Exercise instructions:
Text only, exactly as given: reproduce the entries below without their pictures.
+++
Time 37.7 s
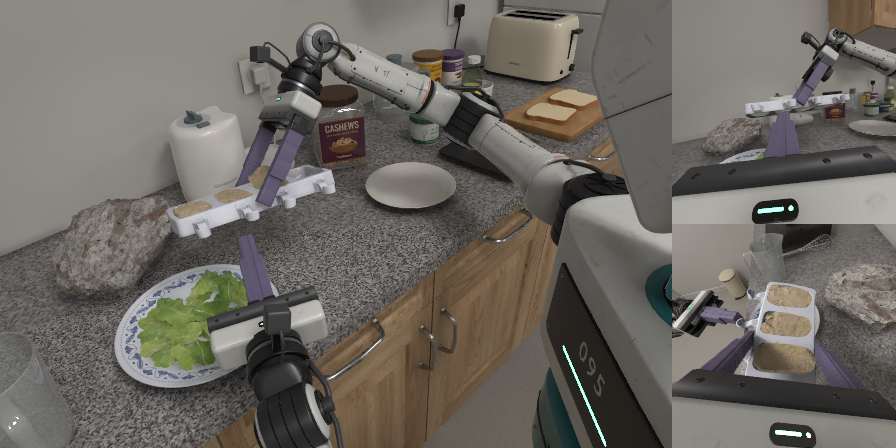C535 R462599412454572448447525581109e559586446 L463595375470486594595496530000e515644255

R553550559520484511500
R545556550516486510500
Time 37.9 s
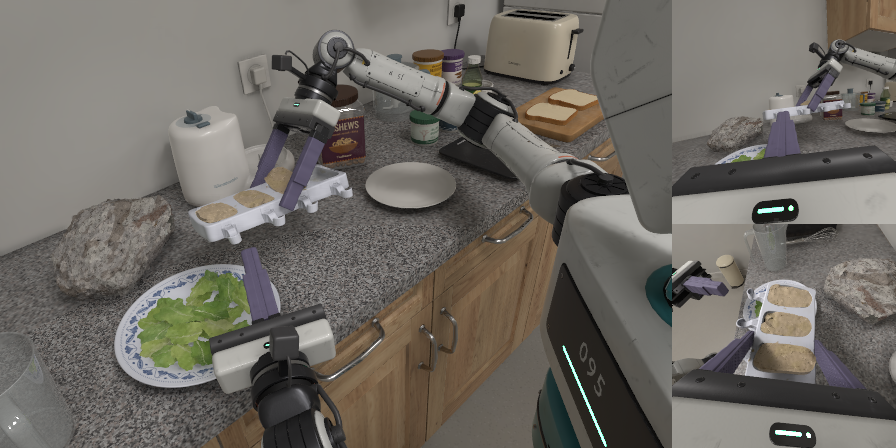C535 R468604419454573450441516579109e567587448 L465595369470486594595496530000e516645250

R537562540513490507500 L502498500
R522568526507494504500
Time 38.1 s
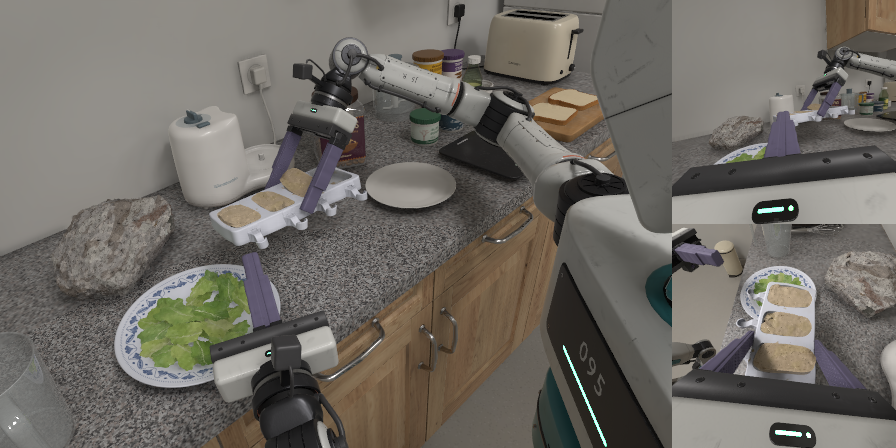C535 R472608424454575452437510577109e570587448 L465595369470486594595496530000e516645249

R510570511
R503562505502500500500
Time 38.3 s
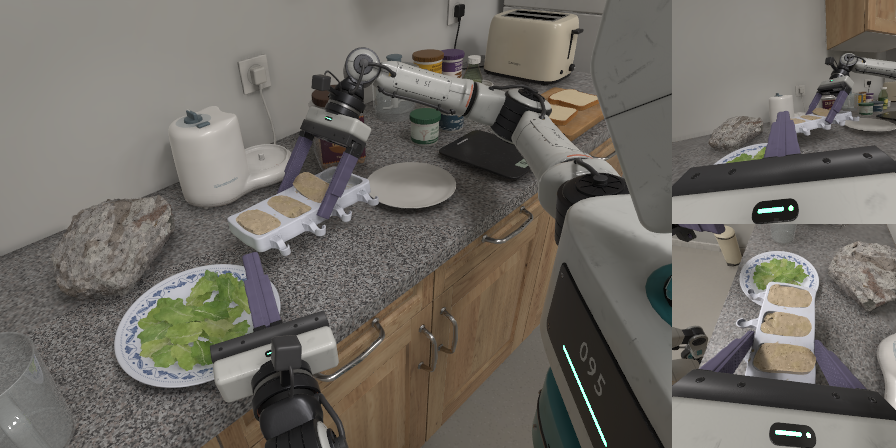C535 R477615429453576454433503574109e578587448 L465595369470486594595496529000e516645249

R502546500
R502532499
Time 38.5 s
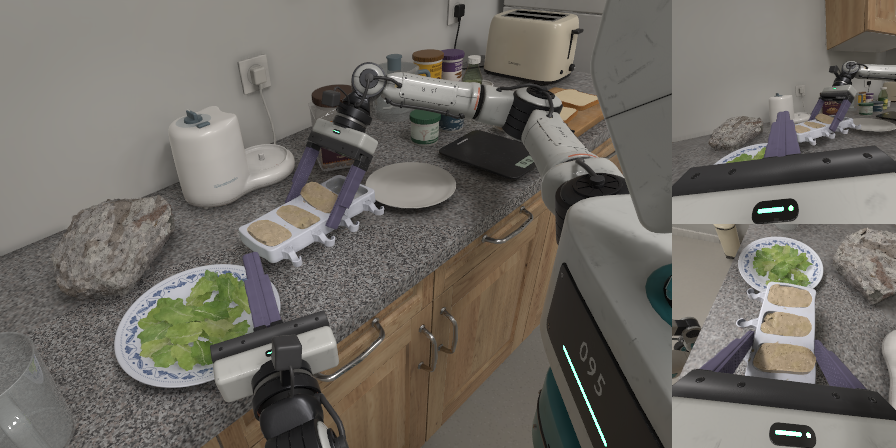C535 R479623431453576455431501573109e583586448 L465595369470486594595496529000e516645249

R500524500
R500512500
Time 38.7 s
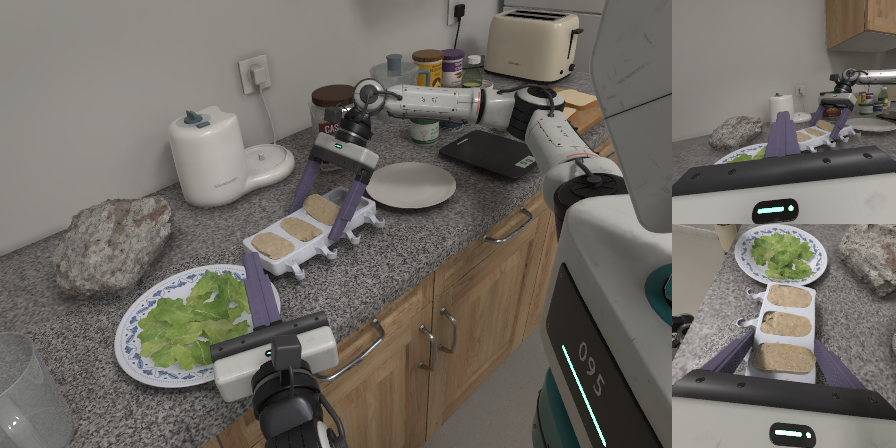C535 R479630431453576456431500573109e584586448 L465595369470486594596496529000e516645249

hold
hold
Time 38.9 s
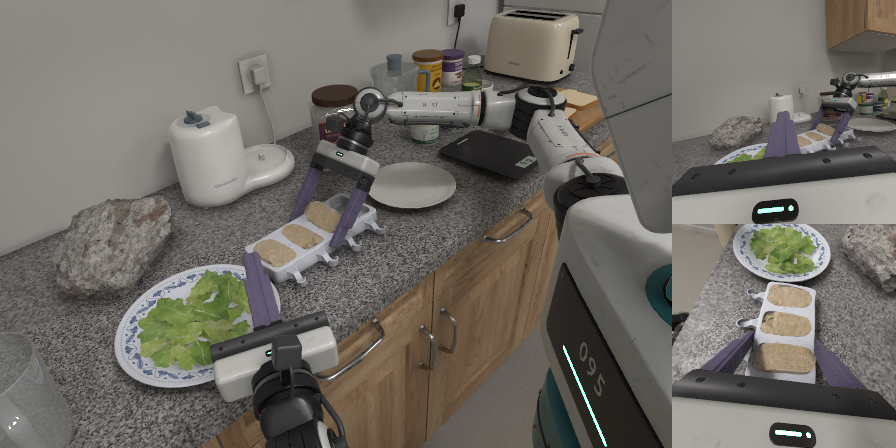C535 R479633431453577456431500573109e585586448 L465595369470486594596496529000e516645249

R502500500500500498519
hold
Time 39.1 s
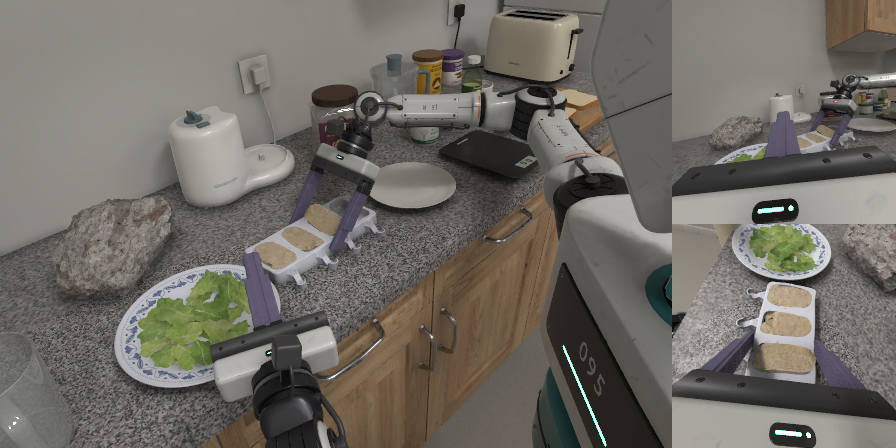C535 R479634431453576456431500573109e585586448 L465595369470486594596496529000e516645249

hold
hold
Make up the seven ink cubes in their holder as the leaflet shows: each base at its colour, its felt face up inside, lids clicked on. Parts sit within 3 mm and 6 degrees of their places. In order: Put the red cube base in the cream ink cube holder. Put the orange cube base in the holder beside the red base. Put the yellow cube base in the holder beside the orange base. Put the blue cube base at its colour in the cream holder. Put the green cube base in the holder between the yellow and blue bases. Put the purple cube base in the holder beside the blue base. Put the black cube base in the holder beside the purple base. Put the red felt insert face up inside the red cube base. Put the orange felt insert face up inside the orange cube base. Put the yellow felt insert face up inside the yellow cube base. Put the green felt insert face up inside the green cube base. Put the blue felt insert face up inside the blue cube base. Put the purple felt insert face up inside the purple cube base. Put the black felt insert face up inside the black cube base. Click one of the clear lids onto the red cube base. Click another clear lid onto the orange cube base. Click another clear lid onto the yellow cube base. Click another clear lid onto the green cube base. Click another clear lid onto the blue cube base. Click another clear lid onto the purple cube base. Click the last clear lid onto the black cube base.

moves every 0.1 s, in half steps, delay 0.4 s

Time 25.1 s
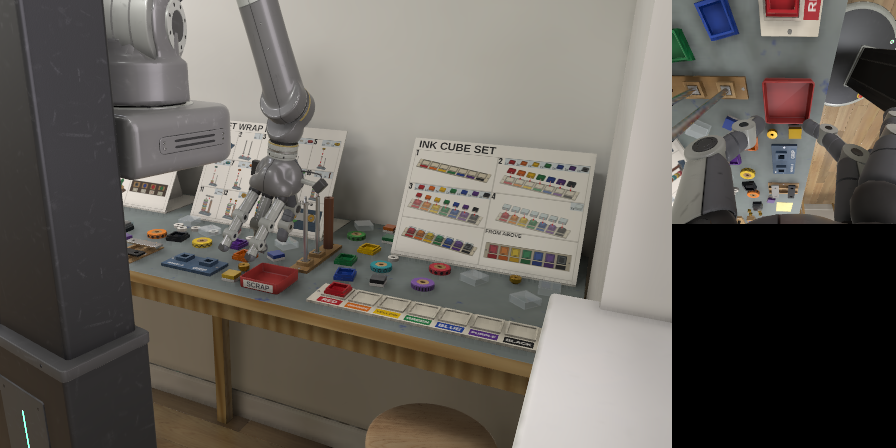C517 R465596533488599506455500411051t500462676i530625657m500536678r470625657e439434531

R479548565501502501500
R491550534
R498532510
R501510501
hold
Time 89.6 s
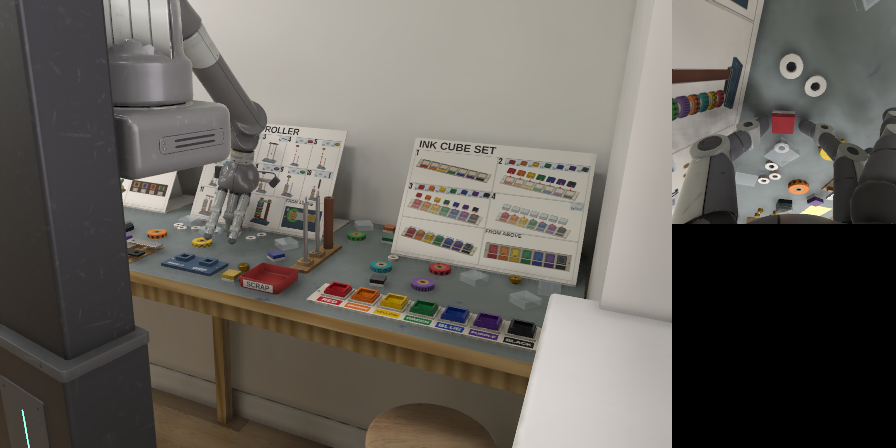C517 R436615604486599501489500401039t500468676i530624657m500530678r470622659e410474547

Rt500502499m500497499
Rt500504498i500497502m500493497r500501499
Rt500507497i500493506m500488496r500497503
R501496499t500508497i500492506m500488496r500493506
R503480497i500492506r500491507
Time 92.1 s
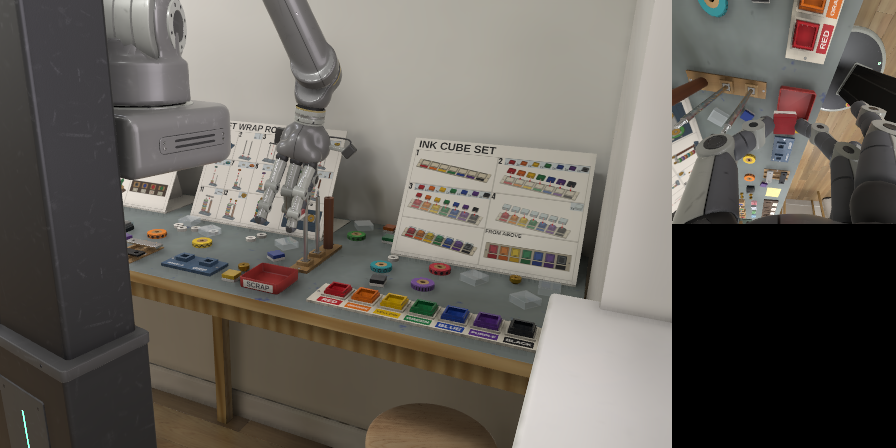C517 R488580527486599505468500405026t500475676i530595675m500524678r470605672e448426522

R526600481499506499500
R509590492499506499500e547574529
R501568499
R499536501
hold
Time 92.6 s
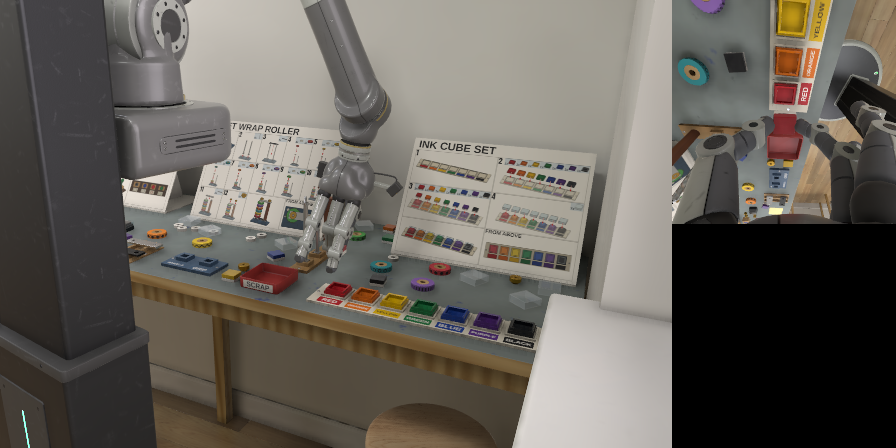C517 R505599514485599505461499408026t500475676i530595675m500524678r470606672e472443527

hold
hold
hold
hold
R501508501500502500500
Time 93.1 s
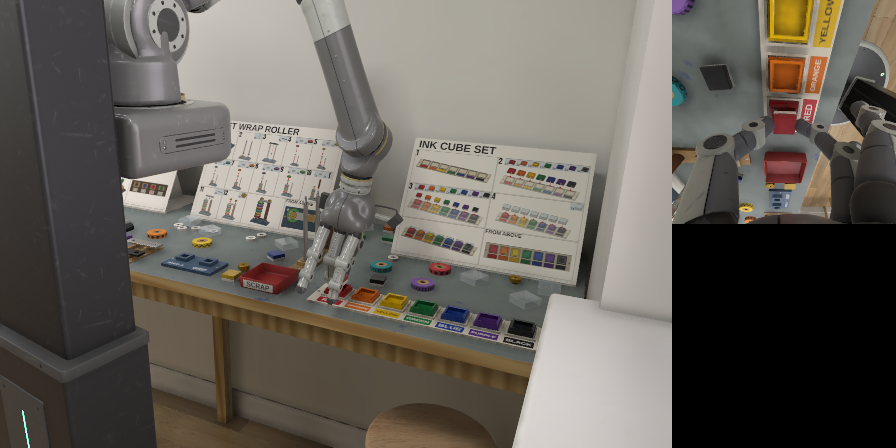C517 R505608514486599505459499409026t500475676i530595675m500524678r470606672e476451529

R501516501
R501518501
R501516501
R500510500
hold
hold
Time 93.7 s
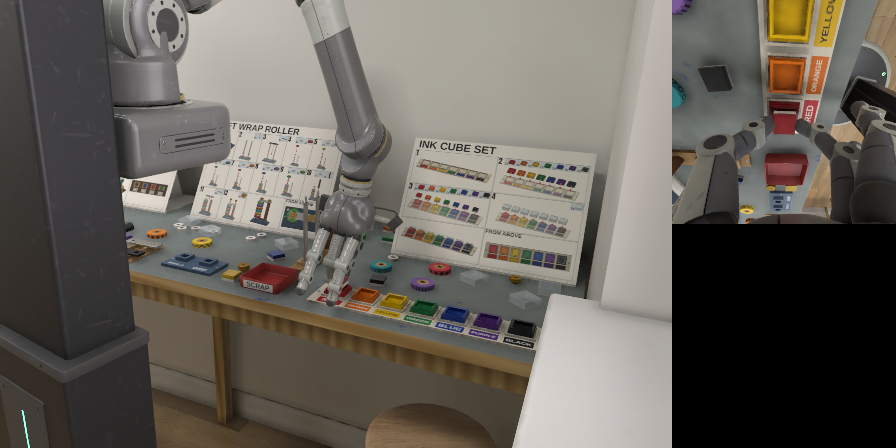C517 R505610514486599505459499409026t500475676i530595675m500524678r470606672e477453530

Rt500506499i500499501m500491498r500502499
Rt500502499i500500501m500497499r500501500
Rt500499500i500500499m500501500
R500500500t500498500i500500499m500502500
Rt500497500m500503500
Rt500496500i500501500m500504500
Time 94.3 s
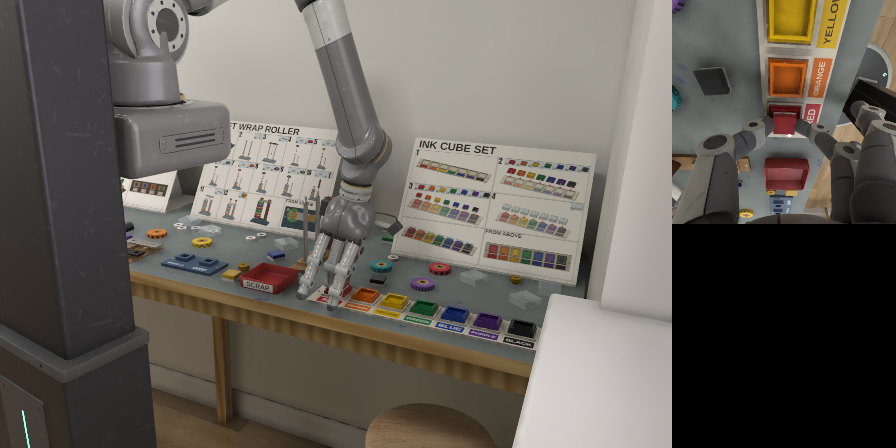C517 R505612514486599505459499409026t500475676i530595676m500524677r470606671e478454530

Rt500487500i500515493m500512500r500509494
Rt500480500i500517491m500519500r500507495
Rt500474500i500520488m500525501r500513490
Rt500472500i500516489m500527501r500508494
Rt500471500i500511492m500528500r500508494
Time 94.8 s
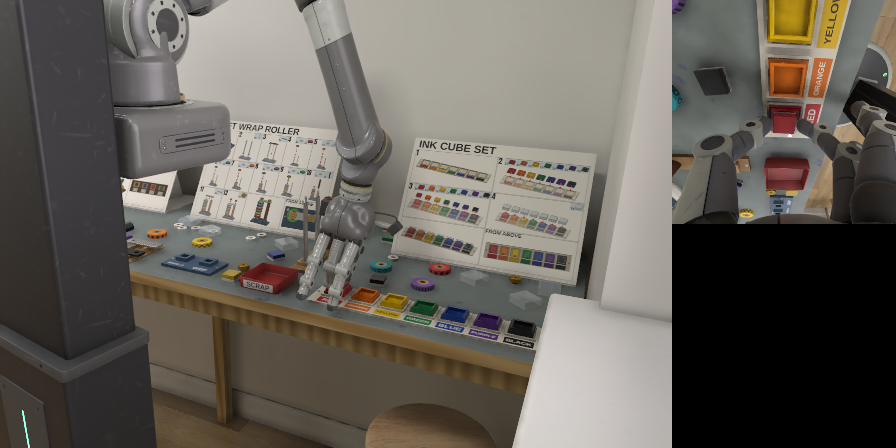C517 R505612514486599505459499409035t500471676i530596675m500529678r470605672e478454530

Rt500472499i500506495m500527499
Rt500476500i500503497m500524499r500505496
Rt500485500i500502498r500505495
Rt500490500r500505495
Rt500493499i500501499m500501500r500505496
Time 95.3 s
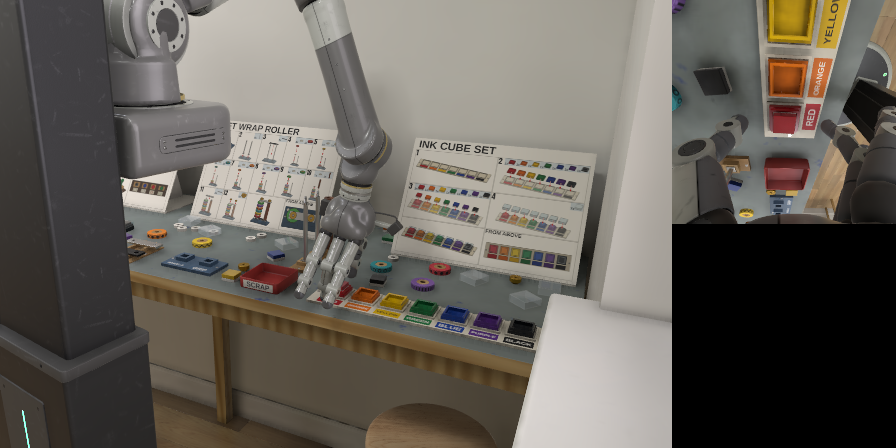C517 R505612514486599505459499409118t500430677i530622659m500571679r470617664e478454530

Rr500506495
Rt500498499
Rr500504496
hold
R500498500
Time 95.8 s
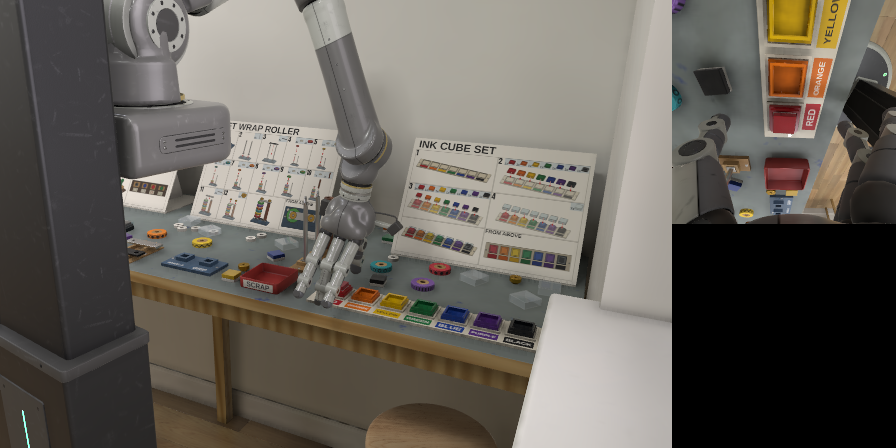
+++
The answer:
Time 37.7 s
C535 R462599412454572448447525581109e559586446 L463595375470486594595496530000e515644255

R553550559520484511500
R545556550516486510500
Time 37.9 s
C535 R468604419454573450441516579109e567587448 L465595369470486594595496530000e516645250

R537562540513490507500 L502498500
R522568526507494504500
Time 38.1 s
C535 R472608424454575452437510577109e570587448 L465595369470486594595496530000e516645249

R510570511
R503562505502500500500
Time 38.3 s
C535 R477615429453576454433503574109e578587448 L465595369470486594595496529000e516645249

R502546500
R502532499
Time 38.5 s
C535 R479623431453576455431501573109e583586448 L465595369470486594595496529000e516645249

R500524500
R500512500
Time 38.7 s
C535 R479630431453576456431500573109e584586448 L465595369470486594596496529000e516645249

hold
hold
Time 38.9 s
C535 R479633431453577456431500573109e585586448 L465595369470486594596496529000e516645249

R502500500500500498519
hold
Time 39.1 s
C535 R479634431453576456431500573109e585586448 L465595369470486594596496529000e516645249

hold
hold
Make up the seven ink cubes in their holder as the leaflet shows: each base at its colour, its felt face up inside, lids clicked on. Parts sit within 3 mm and 6 degrees of their places. In order: Put the red cube base in the cream ink cube holder. Put the orange cube base in the holder beside the red base. Put the yellow cube base in the holder beside the orange base. Put the blue cube base at its colour in the cream holder. Put the green cube base in the holder between the yellow and blue bases. Put the purple cube base in the holder beside the blue base. Put the black cube base in the holder beside the purple base. Put the red felt insert face up inside the red cube base. Put the orange felt insert face up inside the orange cube base. Put the yellow felt insert face up inside the yellow cube base. Put the green felt insert face up inside the green cube base. Put the blue felt insert face up inside the blue cube base. Put the purple felt insert face up inside the purple cube base. Put the black felt insert face up inside the black cube base. Click one of the clear lids onto the red cube base. Click another clear lid onto the orange cube base. Click another clear lid onto the yellow cube base. Click another clear lid onto the green cube base. Click another clear lid onto the blue cube base. Click another clear lid onto the purple cube base. Click the last clear lid onto the black cube base.

moves every 0.1 s, in half steps, delay 0.4 s

Time 25.1 s
C517 R465596533488599506455500411051t500462676i530625657m500536678r470625657e439434531

R479548565501502501500
R491550534
R498532510
R501510501
hold
Time 89.6 s
C517 R436615604486599501489500401039t500468676i530624657m500530678r470622659e410474547

Rt500502499m500497499
Rt500504498i500497502m500493497r500501499
Rt500507497i500493506m500488496r500497503
R501496499t500508497i500492506m500488496r500493506
R503480497i500492506r500491507
Time 92.1 s
C517 R488580527486599505468500405026t500475676i530595675m500524678r470605672e448426522

R526600481499506499500
R509590492499506499500e547574529
R501568499
R499536501
hold
Time 92.6 s
C517 R505599514485599505461499408026t500475676i530595675m500524678r470606672e472443527

hold
hold
hold
hold
R501508501500502500500
Time 93.1 s
C517 R505608514486599505459499409026t500475676i530595675m500524678r470606672e476451529

R501516501
R501518501
R501516501
R500510500
hold
hold
Time 93.7 s
C517 R505610514486599505459499409026t500475676i530595675m500524678r470606672e477453530

Rt500506499i500499501m500491498r500502499
Rt500502499i500500501m500497499r500501500
Rt500499500i500500499m500501500
R500500500t500498500i500500499m500502500
Rt500497500m500503500
Rt500496500i500501500m500504500
Time 94.3 s
C517 R505612514486599505459499409026t500475676i530595676m500524677r470606671e478454530

Rt500487500i500515493m500512500r500509494
Rt500480500i500517491m500519500r500507495
Rt500474500i500520488m500525501r500513490
Rt500472500i500516489m500527501r500508494
Rt500471500i500511492m500528500r500508494
Time 94.8 s
C517 R505612514486599505459499409035t500471676i530596675m500529678r470605672e478454530

Rt500472499i500506495m500527499
Rt500476500i500503497m500524499r500505496
Rt500485500i500502498r500505495
Rt500490500r500505495
Rt500493499i500501499m500501500r500505496
Time 95.3 s
C517 R505612514486599505459499409118t500430677i530622659m500571679r470617664e478454530

Rr500506495
Rt500498499
Rr500504496
hold
R500498500
Time 95.8 s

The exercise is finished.